Serum soluble CD23 in patients with hypogammaglobulinaemia

Abstract

SUMMARY: Serum levels of the soluble form of the low-affinity receptor for IgE (FcERII, CD23) (sCD23) are elevated in autoimmune conditions associated with hypergammaglobulinaemia and B cell hyperactivity. Very high levels of sCD23 are found in patients with B-chronic lymphatic leukaemia (B-CLL) who are, however, frequently hypogammaglobulinaemic. We therefore compared the serum levels of sCD23 in healthy controls (n= 33) with three conditions associated with hypogammaglobulinaemia (HGG) and varying B cell numbers: X-linked agammaglobulinaemia (XLA, n= 12), common variable immunodeficiency (CVI, n= 20) and B-chronic lymphatic leukaemia (n= 33).
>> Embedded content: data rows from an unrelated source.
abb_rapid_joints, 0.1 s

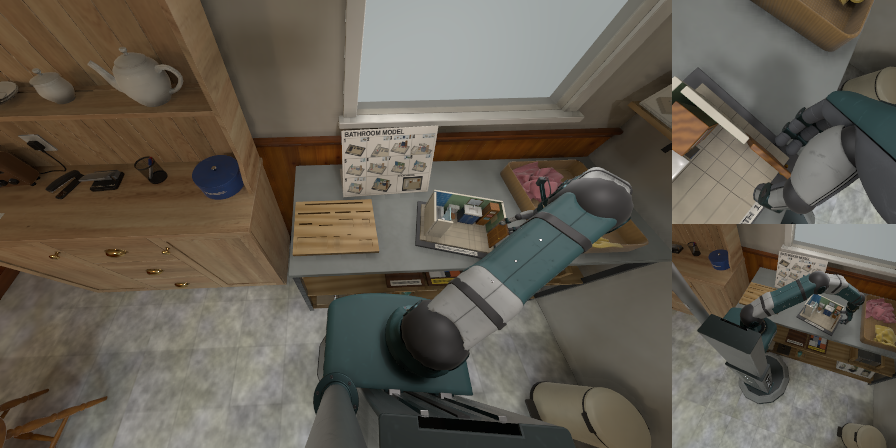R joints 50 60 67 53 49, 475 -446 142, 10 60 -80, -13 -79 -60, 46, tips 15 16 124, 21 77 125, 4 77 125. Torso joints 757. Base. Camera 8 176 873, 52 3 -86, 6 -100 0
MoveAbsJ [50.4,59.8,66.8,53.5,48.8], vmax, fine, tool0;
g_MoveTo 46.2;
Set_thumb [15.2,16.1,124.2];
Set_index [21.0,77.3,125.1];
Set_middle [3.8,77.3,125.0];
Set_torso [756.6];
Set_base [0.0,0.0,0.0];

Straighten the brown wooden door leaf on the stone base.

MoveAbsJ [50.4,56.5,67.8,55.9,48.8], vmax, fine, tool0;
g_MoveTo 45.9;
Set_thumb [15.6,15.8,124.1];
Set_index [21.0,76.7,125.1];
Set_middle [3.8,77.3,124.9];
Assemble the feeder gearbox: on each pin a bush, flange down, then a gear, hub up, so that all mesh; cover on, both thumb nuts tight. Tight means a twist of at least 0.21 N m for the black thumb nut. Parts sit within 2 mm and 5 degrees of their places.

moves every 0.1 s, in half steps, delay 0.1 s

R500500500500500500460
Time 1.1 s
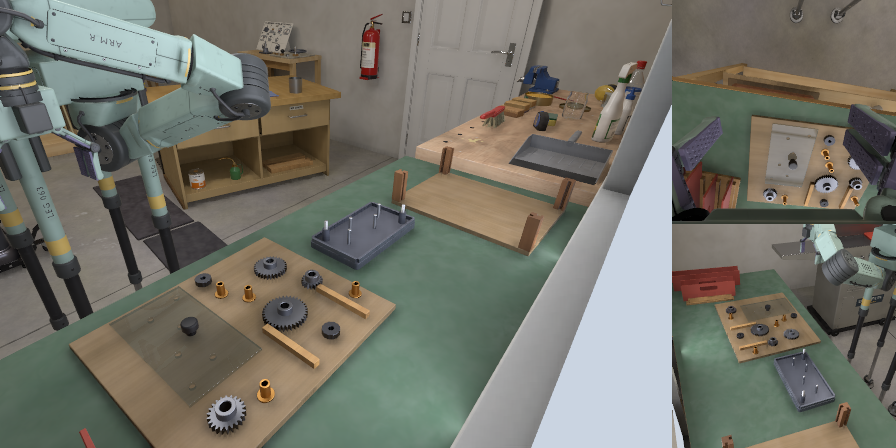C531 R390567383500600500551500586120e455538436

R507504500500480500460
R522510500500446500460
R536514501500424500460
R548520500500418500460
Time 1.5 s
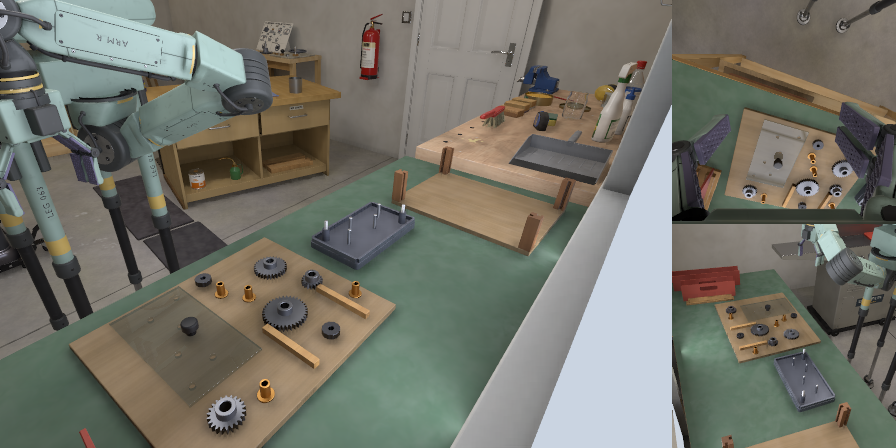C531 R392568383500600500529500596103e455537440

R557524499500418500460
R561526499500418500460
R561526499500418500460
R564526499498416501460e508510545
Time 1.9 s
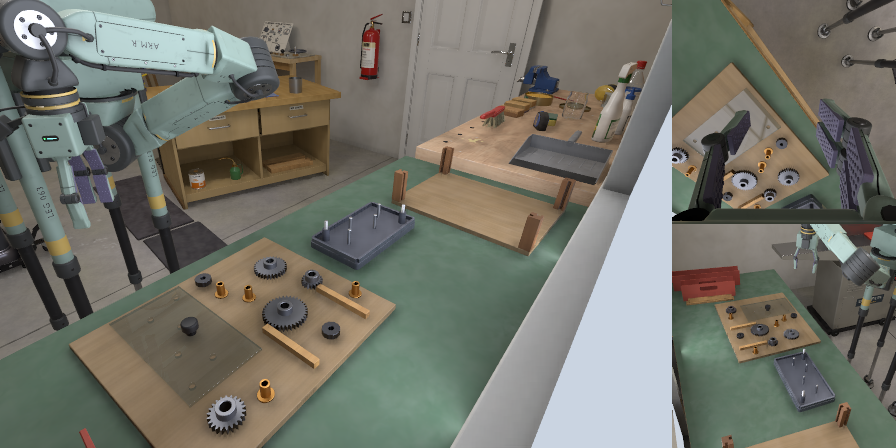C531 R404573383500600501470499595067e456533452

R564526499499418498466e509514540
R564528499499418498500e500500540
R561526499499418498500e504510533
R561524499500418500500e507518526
Serum levels of sCD23 showed a significant correlation with the CD19+ B cell count in both normals and patients with CVI (r= 0 65, P < 0·0001). Amongst the different clinical groups, serum levels of sCD23 were increased in the order XLA < CVI < normals < CLL (medians 2·5, 7·7, 11·1 and 540, respectively; P < 0·001 for all comparisons except CVI versus normals P < 0·03 in a one-tailed test). In the CVI group, serum sCD23 was lowest amongst four patients with low B cell numbers. There was no overlap in sCD23 between patients with XLA and this subgroup of CVI patients. Serum sCD23 is, therefore, derived predominantly from B cells, and is significantly related to the peripheral blood B cell count.